Download a baseline checkpoint
tapnet/checkpoint/
must contain a file checkpoint.npy that's loadable
using our NumpyFileCheckpointer. You can download a checkpoint
here, which
was obtained via the open-source version of the code, and should closely match
the one used to write the paper.
Inference
You can run inference for a particular video (i.e. horsejump-high.mp4) using the command:
python3 ./tapnet/experiment.py \
--config=./tapnet/configs/tapnet_config.py \
--jaxline_mode=eval_inference \
--config.checkpoint_dir=./tapnet/checkpoint/ \
--config.experiment_kwargs.config.inference.input_video_path=horsejump-high.mp4 \
--config.experiment_kwargs.config.inference.output_video_path=result.mp4 \
--config.experiment_kwargs.config.inference.resize_height=256 \
--config.experiment_kwargs.config.inference.resize_width=256 \
--config.experiment_kwargs.config.inference.num_points=20
The inference only serves as an example. It will resize the video to 256x256 resolution, sample 20 random query points on the first frame and track these random points in the rest frames.
Also note that the current checkpoint is trained under 256x256 resolution and has not been trained for other resolutions.
Citing this work
Please use the following bibtex entry to cite our work:
@inproceedings{doersch2022tapvid,
author = {Doersch, Carl and Gupta, Ankush and Markeeva, Larisa and
Continente, Adria Recasens and Smaira, Kucas and Aytar, Yusuf and
Carreira, Joao and Zisserman, Andrew and Yang, Yi},
title = {TAP-Vid: A Benchmark for Tracking Any Point in a Video},
booktitle={NeurIPS Datasets Track},
year = {2022},
}
License and disclaimer
Copyright 2022 DeepMind Technologies Limited
All software is licensed under the Apache License, Version 2.0 (Apache 2.0); you may not use this file except in compliance with the Apache 2.0 license. You may obtain a copy of the Apache 2.0 license at:
https://www.apache.org/licenses/LICENSE-2.0
All other materials are licensed under the Creative Commons Attribution 4.0 International License (CC-BY).
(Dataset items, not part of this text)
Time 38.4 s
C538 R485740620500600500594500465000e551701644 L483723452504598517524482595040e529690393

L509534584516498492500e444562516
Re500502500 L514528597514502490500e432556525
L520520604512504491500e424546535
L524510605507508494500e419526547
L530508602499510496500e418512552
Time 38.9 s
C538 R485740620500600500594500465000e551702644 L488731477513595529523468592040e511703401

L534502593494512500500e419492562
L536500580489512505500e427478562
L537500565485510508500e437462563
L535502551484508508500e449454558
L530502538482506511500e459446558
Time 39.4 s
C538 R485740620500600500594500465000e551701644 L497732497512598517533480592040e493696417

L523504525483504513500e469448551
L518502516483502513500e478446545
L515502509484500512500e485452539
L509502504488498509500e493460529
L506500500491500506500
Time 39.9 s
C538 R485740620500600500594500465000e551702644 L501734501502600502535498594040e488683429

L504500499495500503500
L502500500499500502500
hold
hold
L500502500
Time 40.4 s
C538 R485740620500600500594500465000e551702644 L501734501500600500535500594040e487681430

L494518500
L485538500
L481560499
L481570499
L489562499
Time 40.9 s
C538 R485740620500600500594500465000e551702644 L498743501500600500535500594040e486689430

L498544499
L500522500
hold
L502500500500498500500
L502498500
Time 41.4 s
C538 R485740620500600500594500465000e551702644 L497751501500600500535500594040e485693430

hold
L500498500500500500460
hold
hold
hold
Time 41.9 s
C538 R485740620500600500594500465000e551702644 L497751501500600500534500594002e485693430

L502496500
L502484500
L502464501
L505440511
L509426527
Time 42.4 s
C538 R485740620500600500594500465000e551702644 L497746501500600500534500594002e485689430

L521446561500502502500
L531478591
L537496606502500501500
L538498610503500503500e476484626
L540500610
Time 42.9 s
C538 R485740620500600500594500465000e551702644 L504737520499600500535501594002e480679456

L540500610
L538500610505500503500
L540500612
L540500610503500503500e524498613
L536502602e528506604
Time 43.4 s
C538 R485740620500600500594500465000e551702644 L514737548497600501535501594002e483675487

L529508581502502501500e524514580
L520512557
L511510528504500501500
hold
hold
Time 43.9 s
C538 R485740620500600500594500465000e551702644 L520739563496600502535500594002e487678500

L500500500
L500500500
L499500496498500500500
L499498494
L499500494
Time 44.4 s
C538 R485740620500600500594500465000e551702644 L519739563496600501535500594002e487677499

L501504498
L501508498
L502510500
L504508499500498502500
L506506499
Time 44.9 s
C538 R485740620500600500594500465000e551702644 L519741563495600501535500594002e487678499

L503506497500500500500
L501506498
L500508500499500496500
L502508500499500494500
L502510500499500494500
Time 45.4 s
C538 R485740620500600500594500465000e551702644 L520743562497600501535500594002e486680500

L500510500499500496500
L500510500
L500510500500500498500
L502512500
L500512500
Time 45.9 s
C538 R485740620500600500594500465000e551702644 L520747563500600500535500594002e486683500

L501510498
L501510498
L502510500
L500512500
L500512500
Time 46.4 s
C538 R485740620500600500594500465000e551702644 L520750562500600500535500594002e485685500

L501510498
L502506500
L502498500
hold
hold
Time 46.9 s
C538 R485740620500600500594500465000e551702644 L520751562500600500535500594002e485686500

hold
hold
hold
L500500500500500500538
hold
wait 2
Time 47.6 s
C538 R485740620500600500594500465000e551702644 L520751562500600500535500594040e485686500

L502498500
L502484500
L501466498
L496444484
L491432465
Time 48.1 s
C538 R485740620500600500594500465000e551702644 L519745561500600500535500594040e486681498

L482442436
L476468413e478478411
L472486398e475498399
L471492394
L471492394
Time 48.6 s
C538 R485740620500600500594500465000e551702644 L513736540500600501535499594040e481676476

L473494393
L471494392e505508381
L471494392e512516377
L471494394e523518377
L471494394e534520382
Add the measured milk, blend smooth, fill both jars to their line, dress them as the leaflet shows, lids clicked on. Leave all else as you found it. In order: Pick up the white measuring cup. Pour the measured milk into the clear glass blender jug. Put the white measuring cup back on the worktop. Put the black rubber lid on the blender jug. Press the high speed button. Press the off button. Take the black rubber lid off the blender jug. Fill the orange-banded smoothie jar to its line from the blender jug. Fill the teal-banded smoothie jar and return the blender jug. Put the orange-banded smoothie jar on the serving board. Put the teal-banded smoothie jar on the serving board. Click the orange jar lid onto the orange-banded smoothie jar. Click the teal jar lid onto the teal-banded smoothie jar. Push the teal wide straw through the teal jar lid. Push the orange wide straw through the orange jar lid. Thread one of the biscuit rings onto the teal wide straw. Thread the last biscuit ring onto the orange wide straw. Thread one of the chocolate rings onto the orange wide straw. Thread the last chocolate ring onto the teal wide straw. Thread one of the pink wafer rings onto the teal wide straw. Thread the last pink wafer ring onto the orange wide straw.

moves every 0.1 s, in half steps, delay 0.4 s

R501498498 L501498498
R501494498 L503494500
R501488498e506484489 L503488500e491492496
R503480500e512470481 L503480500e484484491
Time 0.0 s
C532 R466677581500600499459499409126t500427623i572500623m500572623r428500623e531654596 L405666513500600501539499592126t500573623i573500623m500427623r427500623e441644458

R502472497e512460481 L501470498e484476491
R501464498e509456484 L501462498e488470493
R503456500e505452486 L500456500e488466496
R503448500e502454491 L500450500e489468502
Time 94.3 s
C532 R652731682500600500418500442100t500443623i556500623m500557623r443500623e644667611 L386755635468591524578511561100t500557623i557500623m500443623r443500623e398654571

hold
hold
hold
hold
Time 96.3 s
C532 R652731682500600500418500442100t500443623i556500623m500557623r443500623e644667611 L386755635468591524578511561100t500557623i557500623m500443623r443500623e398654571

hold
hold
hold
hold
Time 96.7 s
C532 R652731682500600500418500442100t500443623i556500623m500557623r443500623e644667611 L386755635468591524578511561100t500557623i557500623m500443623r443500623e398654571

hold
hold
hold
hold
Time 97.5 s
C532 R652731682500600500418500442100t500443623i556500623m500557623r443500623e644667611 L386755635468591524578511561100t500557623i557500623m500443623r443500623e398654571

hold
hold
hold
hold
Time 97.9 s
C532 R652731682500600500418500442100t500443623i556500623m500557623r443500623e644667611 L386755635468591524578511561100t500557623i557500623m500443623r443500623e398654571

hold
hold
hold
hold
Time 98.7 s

You may obtain a copy of the CC-BY license at: https://creativecommons.org/licenses/by/4.0/legalcode In particular the annotations of TAP-Vid, as well as the RGB-Stacking videos, are released under a Creative Commons BY license. The original source videos of DAVIS come from the val set, and are also licensed under creative commons licenses per their creators; see the DAVIS dataset for details. Kinetics videos are publicly available on YouTube, but subject to their own individual licenses. See the Kinetics dataset webpage for details.
Unless required by applicable law or agreed to in writing, all software and materials distributed here under the Apache 2.0 or CC-BY licenses are distributed on an "AS IS" BASIS, WITHOUT WARRANTIES OR CONDITIONS OF ANY KIND, either express or implied. See the licenses for the specific language governing permissions and limitations under those licenses.
This is not an official Google product.